AI revolves around data, but where does it come from? Are datasets legal and ethical? How do developers determine that for sure?
Training machine learning models such as large language models (LLM) requires large volumes of text data.
There are stacks of datasets available on platforms such as Kaggle, GitHub, and Hugging Face, but they exist in a legal and ethical grey area, primarily due to licensing and fair use issues.
The Data Provenance Initiative, a collaborative effort between AI researchers and legal professionals, reviewed thousands of datasets to shed light on their true origins.

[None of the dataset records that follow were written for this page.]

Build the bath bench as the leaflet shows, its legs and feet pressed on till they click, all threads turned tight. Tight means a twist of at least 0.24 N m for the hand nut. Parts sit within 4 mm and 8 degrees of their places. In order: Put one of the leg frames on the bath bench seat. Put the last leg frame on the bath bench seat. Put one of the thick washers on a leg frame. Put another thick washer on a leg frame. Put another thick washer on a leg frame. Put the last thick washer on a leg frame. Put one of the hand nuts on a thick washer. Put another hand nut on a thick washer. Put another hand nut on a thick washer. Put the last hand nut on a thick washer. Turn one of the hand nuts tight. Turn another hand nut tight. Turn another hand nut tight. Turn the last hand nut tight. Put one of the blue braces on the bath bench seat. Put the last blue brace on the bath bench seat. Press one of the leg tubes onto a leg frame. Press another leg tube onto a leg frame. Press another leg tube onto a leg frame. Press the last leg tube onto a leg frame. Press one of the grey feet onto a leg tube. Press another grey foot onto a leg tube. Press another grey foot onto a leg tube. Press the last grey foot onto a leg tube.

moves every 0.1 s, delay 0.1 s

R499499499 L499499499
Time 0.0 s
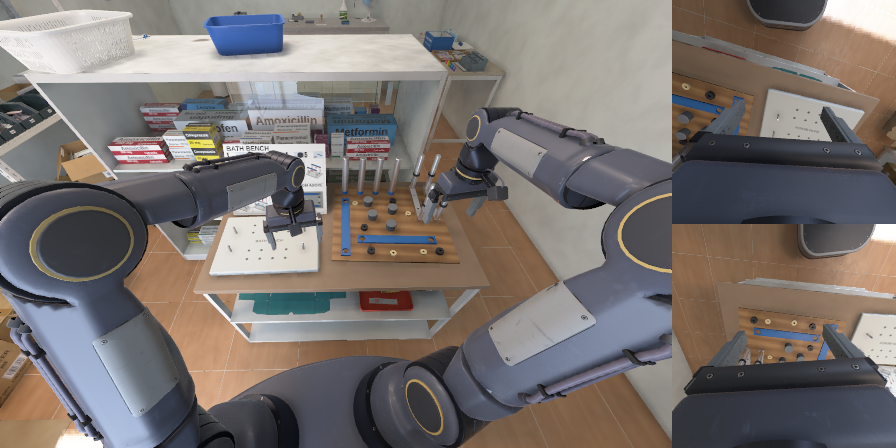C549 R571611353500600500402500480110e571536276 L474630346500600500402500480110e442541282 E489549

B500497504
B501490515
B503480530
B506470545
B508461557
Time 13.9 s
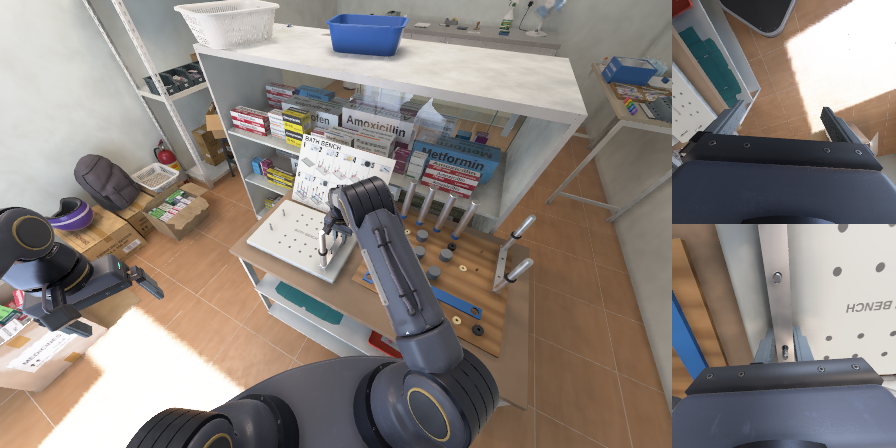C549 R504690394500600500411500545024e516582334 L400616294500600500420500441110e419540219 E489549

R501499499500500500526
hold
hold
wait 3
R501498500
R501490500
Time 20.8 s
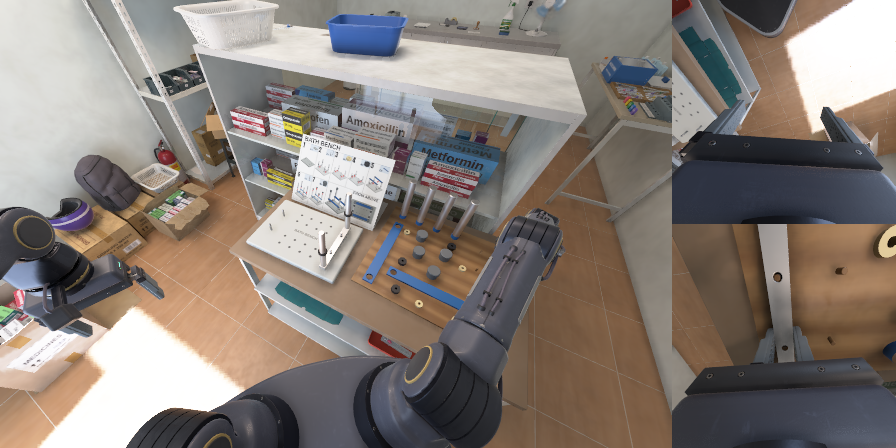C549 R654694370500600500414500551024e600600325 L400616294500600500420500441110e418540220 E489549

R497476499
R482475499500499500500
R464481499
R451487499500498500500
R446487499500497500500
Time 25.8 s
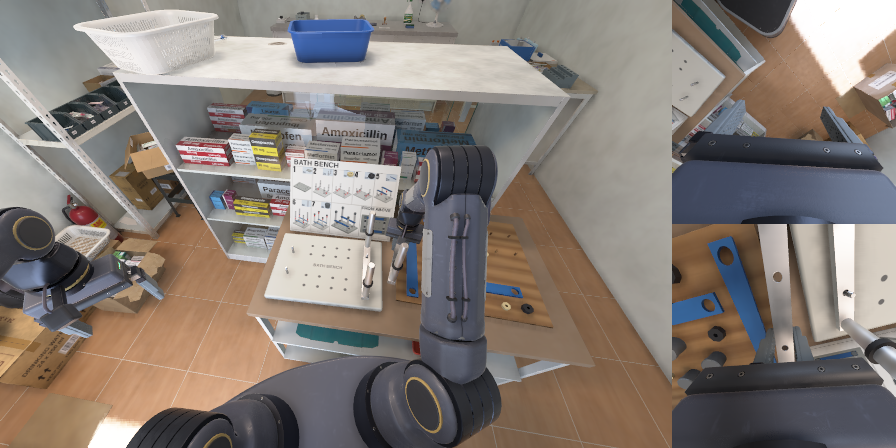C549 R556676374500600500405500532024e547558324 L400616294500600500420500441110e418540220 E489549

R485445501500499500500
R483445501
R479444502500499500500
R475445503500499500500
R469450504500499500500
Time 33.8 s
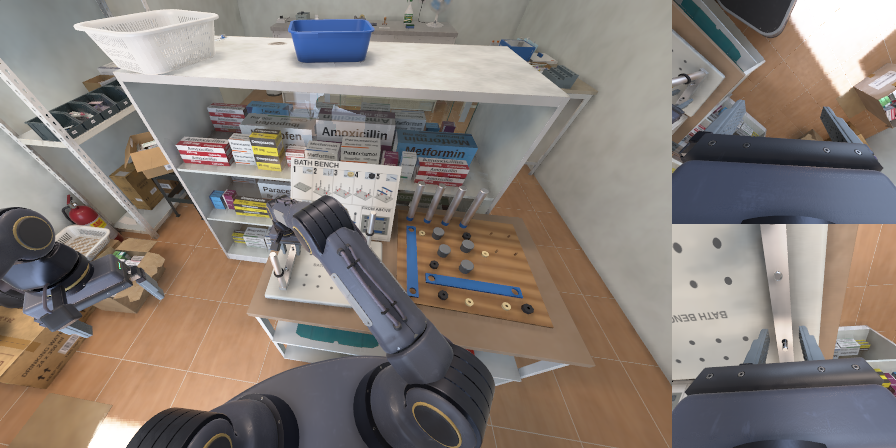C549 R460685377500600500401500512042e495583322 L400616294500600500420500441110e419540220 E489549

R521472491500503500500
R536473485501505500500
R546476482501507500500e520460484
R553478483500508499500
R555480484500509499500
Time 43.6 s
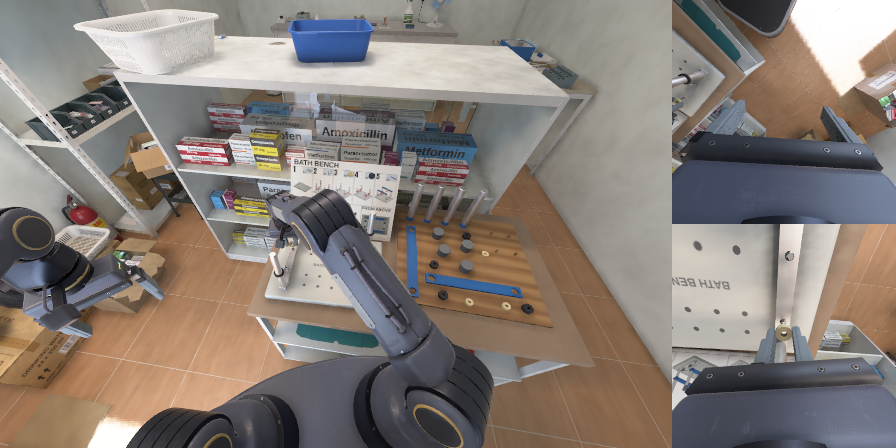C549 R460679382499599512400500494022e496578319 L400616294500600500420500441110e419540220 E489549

It focused on over 1,800 data sets available on platforms, including Hugging Face, GitHub, and Papers With Code. The datasets are predominantly designed for fine-tuning open-source models such as Llama-2.
The study revealed that approximately 70% of these data sets either lacked clear licensing information or were tagged with overly permissive licenses.
With a glaring lack of clarity about copyright and commercial usage restrictions, AI developers risk accidentally breaking the law or violating copyright.
Shayne Longpre, a PhD candidate at MIT Media Lab who spearheaded the audit, emphasized that the issue is not the fault of hosting platforms but rather a systemic problem within the machine-learning community.
2023 has witnessed a deluge of lawsuits targeting major AI developers such as Meta, Anthropic, and OpenAI, who are under extreme pressure to adopt more transparent data collection practices. Regulations, such as the EU’s AI Act, are set to enforce precisely that.
The Data Provenance Initiative enables machine learning developers to explore the audited data sets here. The initiative also analyzes patterns within data sets, shedding light on their geographic and institutional origins.
Most datasets are constructed in the English-speaking Global North, highlighting sociocultural imbalances.
More about the study
This large-scale analysis of datasets uncovered systematic issues with how data is collected and distributed. The initiative also produced a paper to explain their findings, published here.
Here’s more information about the study’s methods and findings:
- Analyzing datasets for origin and labeling: This study systematically audited over 1800 fine-tuning datasets to scrutinize their data provenance, licensing, and documentation.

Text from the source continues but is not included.